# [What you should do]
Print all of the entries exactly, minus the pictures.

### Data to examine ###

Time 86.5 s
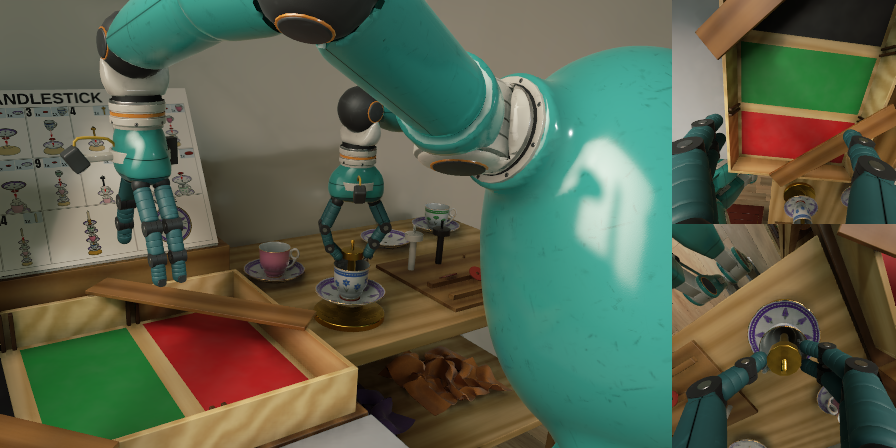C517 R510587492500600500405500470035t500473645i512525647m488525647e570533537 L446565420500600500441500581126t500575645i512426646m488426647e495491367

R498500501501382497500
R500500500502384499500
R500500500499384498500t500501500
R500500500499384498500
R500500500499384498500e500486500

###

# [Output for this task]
Time 86.5 s
C517 R510587492500600500405500470035t500473645i512525647m488525647e570533537 L446565420500600500441500581126t500575645i512426646m488426647e495491367

R498500501501382497500
R500500500502384499500
R500500500499384498500t500501500
R500500500499384498500
R500500500499384498500e500486500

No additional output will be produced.